Governments may restrict stablecoins with relative ease, but Bitcoin’s architecture ensures it stays out of their reach. 

For example, Russia has explored cryptocurrencies, including bitcoin, to bypass Western sanctions — particularly since the 2022 Ukraine invasion. State-backed initiatives, like their proposed centralized exchange, were set up to facilitate cross-border payments in crypto to avoid SWIFT restrictions and frozen foreign reserves.

In parallel, Russia’s central bank has imposed restrictions on foreign stablecoins like USDT to tighten control over domestic financial flows. On 18 May, CoinTurk alleged that Russia is now seeking to limit USDT’s use in domestic transactions, encouraging the adoption of a state-controlled stablecoin. This aligns with efforts to prevent capital flight, ensure compliance with AML regulations and promote “friendly” digital assets that align with national security goals.

Why both? Russia’s dual approach reflects a fascinating strategic nuance: They leveraged bitcoin for international sanctions evasion while restricting foreign stablecoins domestically to maintain economic control and reduce reliance on USD-pegged assets ( as these are subject to foreign influence, for example Tether’s ability to freeze wallets).

When it comes to authoritarian regimes that want strict capital controls, bitcoin is antifragile; stablecoins are not.

The Altcoin Mirage

OK, so stablecoins don’t offer a viable alternative to bitcoin.

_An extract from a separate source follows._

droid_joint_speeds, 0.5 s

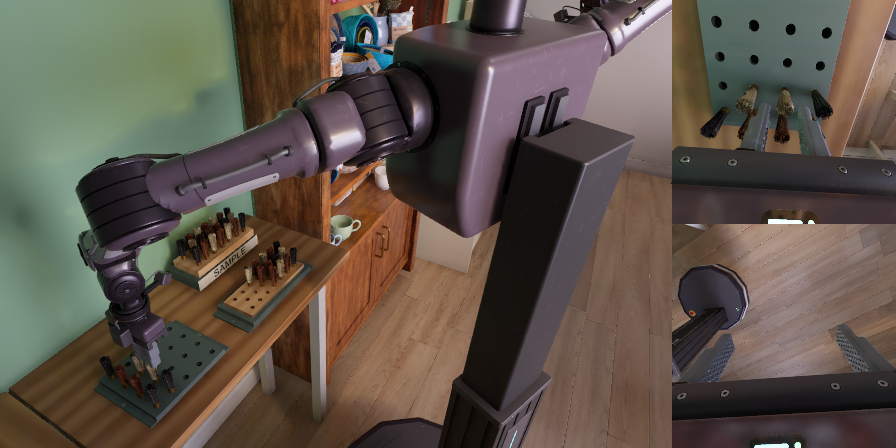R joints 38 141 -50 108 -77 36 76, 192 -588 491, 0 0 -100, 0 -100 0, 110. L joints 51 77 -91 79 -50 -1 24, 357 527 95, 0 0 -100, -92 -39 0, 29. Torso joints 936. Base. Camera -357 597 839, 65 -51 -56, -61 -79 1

But what about other altcoins?

It turns out these don’t work so well either because centralized altcoins such as XRP, Solana and Ethereum replicate stablecoins’ fatal flaw: dependency. Developers can reverse transactions (as Ethereum did in 2016), validators can freeze wallets and the often uncapped supply of altcoins mimic fiat currency debasement. 

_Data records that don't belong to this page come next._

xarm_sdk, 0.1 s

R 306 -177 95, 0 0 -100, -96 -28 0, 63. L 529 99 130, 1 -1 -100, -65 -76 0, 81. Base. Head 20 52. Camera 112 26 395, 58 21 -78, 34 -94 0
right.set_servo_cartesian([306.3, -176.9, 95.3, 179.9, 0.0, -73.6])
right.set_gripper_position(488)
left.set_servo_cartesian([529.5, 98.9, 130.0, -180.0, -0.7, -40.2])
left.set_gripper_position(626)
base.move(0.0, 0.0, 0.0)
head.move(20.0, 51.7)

The failure is systemic. For example, when Nigeria banned Binance in 2024, Solana-based USDC users found themselves stranded, but bitcoin traders simply pivoted to decentralized exchanges like HodlHodl. 

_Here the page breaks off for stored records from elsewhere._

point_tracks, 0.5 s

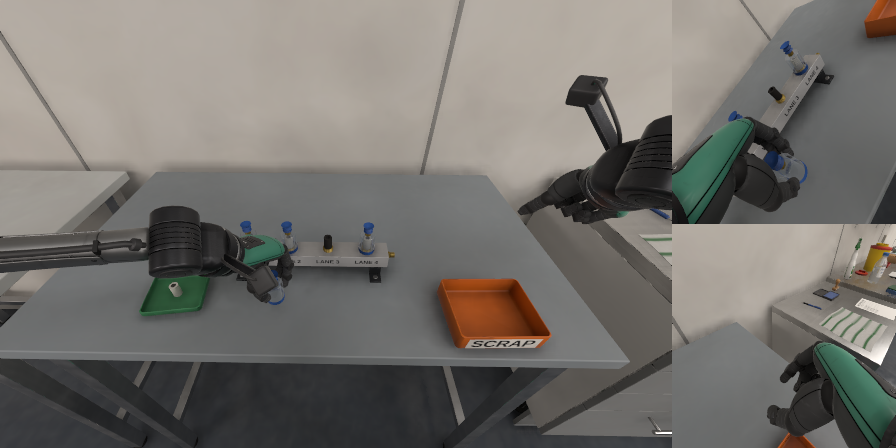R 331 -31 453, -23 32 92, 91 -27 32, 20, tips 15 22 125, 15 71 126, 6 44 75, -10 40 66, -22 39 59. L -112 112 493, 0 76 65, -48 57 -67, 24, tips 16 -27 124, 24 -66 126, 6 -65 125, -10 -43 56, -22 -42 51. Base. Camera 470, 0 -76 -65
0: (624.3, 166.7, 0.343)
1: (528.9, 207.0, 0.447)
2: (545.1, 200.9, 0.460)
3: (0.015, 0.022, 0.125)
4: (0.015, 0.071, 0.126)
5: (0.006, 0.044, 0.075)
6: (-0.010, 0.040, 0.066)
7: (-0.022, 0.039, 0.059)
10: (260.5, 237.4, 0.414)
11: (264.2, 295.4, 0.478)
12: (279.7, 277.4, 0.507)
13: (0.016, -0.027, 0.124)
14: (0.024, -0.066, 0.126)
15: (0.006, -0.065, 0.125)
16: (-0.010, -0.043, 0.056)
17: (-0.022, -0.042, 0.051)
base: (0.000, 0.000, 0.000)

The common theme is that stablecoins do not replace bitcoin because: 

  • Inflation hedges require scarcity and anchoring to an asset that’s not losing purchasing power itself. Stablecoins lack these two properties.
  • USD scarcity in countries such as Nigeria makes stablecoins unreliable (premiums hit 60%+ during FX crunches).
  • Political risk: The government can’t ban bitcoin, but it can (and does) target stablecoin liquidity.

People in autocratic nations use bitcoin not despite its volatility, but because its sovereignty-preserving properties outweigh short-term price swings. Stablecoins are tools for transactions; bitcoin is a tool for survival.

The Myopia of Privilege

The assumption that stablecoins can replicate bitcoin’s utility often stems from myopia shaped by stable currencies, functioning democracies and robust banking systems — luxuries foreign to the 2.3 billion people under authoritarian rule and the 250 million battling high inflation or hyperinflation. Western commentators, insulated by privilege, tout stablecoins as “good enough,” unaware that in Abuja, a frozen USDT account can erase a family’s savings overnight, or that in Kabul, stablecoins’ reliance on KYC checks excludes 80% of women from the financial system. Media algorithms impose an effective shadow ban by simply not reporting on parts of the world deemed “not of interest” to the West, exacerbating this disconnect.

To those shaping the narrative: Look beyond your banking app. Ask yourself why Nigerian P2P bitcoin volume dwarfs France’s, or why Afghan refugees memorize seed phrases instead of trusting Tether. The first-hand accounts are these. So is the data that shows these stories are not anomalies but rather evidence of Bitcoin uniquely meeting a pressing need to a huge user community in a way stablecoins cannot. Stablecoins and altcoins innovate within systems that have already failed the Global South. Bitcoin exists outside them. Better conclusions begin with curiosity, not assumptions. Bitcoin’s value isn’t in replacing stablecoins — it’s in doing what they fundamentally cannot do.

Let’s stop projecting our realities onto theirs and start listening.